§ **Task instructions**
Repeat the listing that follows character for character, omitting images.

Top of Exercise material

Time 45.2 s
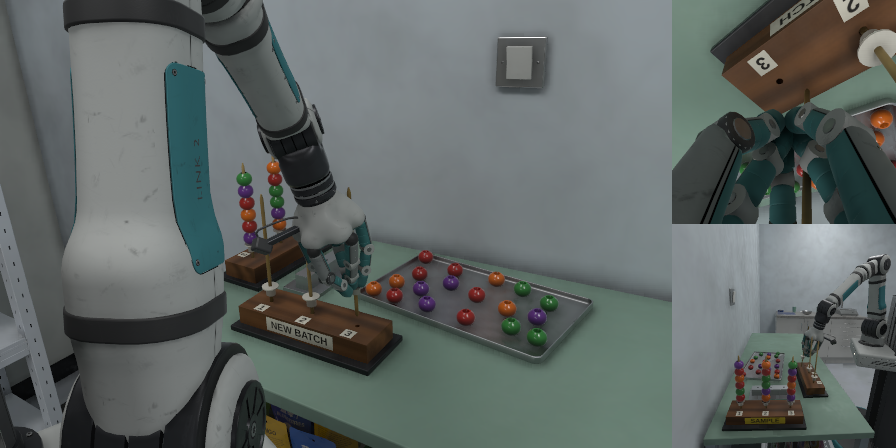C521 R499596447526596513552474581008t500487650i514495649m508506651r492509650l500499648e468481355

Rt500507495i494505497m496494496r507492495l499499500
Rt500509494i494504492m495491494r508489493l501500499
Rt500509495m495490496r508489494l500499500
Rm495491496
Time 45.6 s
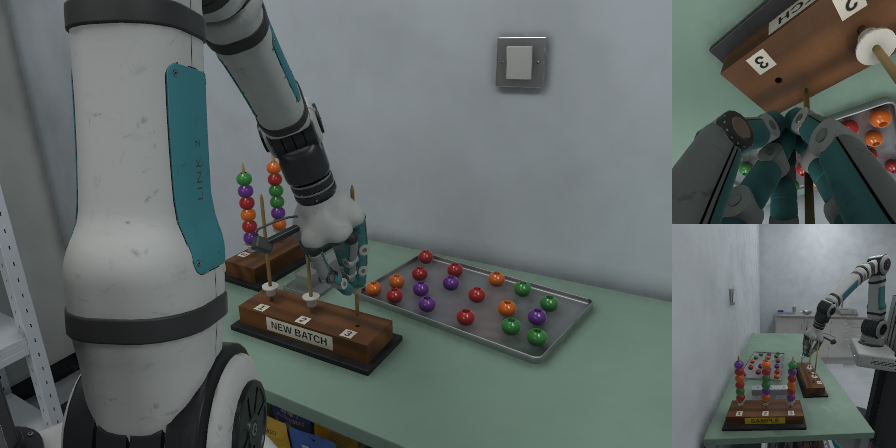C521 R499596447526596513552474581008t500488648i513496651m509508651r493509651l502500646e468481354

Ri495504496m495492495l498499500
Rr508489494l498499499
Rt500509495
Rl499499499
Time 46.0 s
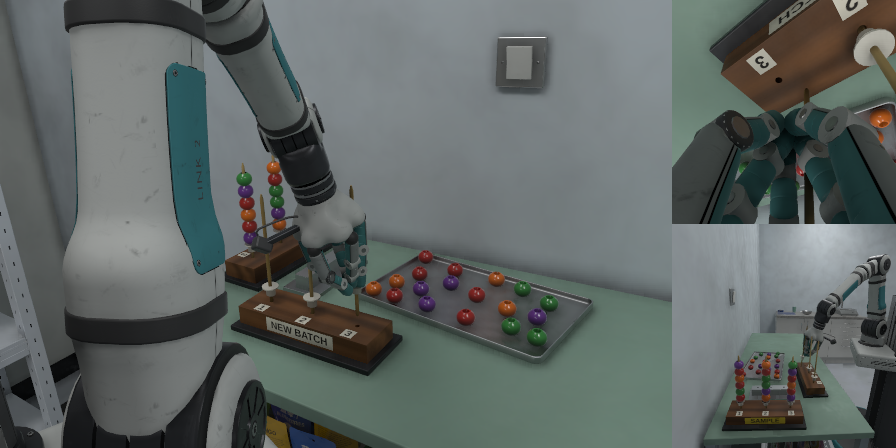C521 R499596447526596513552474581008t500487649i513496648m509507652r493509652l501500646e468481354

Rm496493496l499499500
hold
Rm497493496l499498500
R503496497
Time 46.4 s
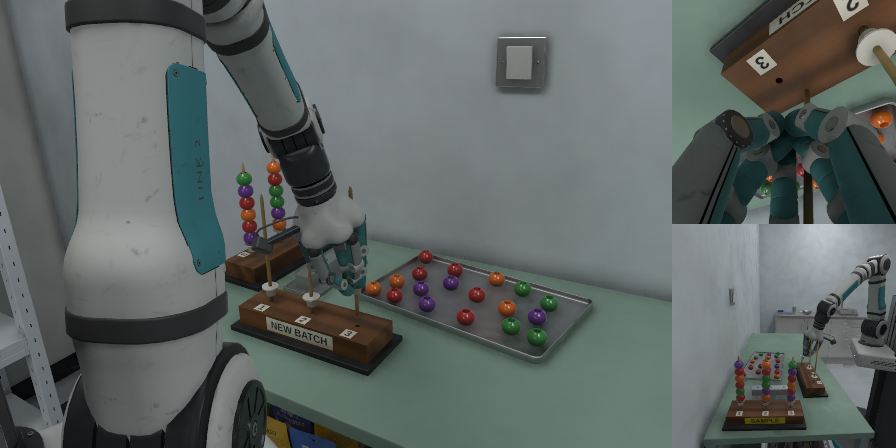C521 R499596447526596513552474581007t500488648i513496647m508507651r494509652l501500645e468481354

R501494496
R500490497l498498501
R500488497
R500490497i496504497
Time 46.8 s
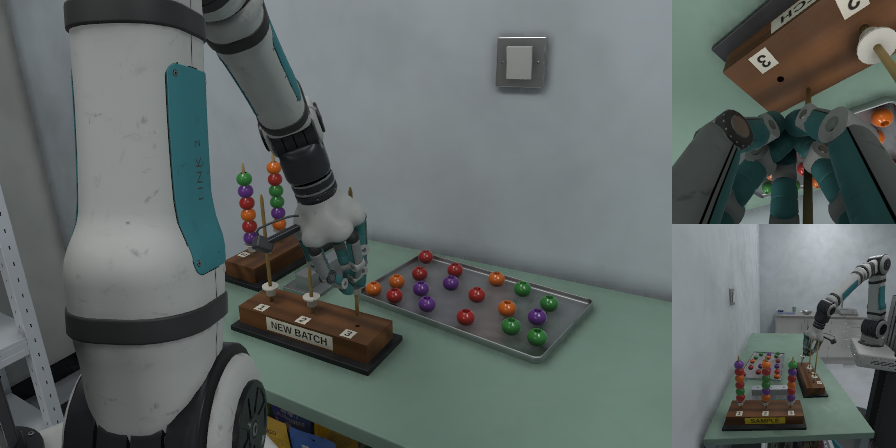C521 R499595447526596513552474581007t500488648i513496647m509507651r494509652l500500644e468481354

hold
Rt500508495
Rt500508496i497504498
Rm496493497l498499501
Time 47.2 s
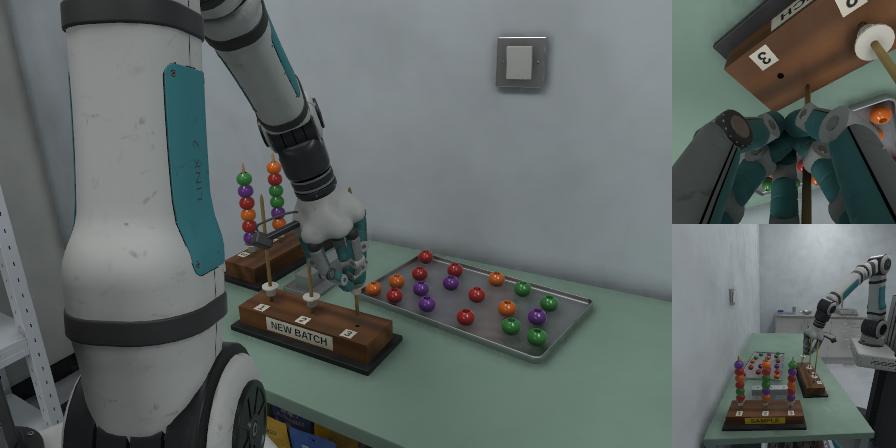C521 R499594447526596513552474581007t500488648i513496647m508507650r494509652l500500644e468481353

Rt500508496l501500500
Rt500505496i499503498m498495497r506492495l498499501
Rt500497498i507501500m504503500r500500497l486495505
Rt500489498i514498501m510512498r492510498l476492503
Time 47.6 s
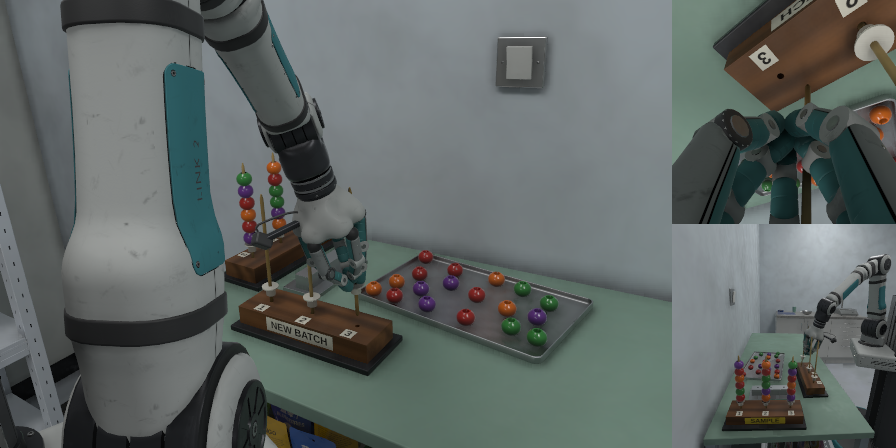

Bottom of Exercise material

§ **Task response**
Time 45.2 s
C521 R499596447526596513552474581008t500487650i514495649m508506651r492509650l500499648e468481355

Rt500507495i494505497m496494496r507492495l499499500
Rt500509494i494504492m495491494r508489493l501500499
Rt500509495m495490496r508489494l500499500
Rm495491496
Time 45.6 s
C521 R499596447526596513552474581008t500488648i513496651m509508651r493509651l502500646e468481354

Ri495504496m495492495l498499500
Rr508489494l498499499
Rt500509495
Rl499499499
Time 46.0 s
C521 R499596447526596513552474581008t500487649i513496648m509507652r493509652l501500646e468481354

Rm496493496l499499500
hold
Rm497493496l499498500
R503496497
Time 46.4 s
C521 R499596447526596513552474581007t500488648i513496647m508507651r494509652l501500645e468481354

R501494496
R500490497l498498501
R500488497
R500490497i496504497
Time 46.8 s
C521 R499595447526596513552474581007t500488648i513496647m509507651r494509652l500500644e468481354

hold
Rt500508495
Rt500508496i497504498
Rm496493497l498499501
Time 47.2 s
C521 R499594447526596513552474581007t500488648i513496647m508507650r494509652l500500644e468481353

Rt500508496l501500500
Rt500505496i499503498m498495497r506492495l498499501
Rt500497498i507501500m504503500r500500497l486495505
Rt500489498i514498501m510512498r492510498l476492503
Time 47.6 s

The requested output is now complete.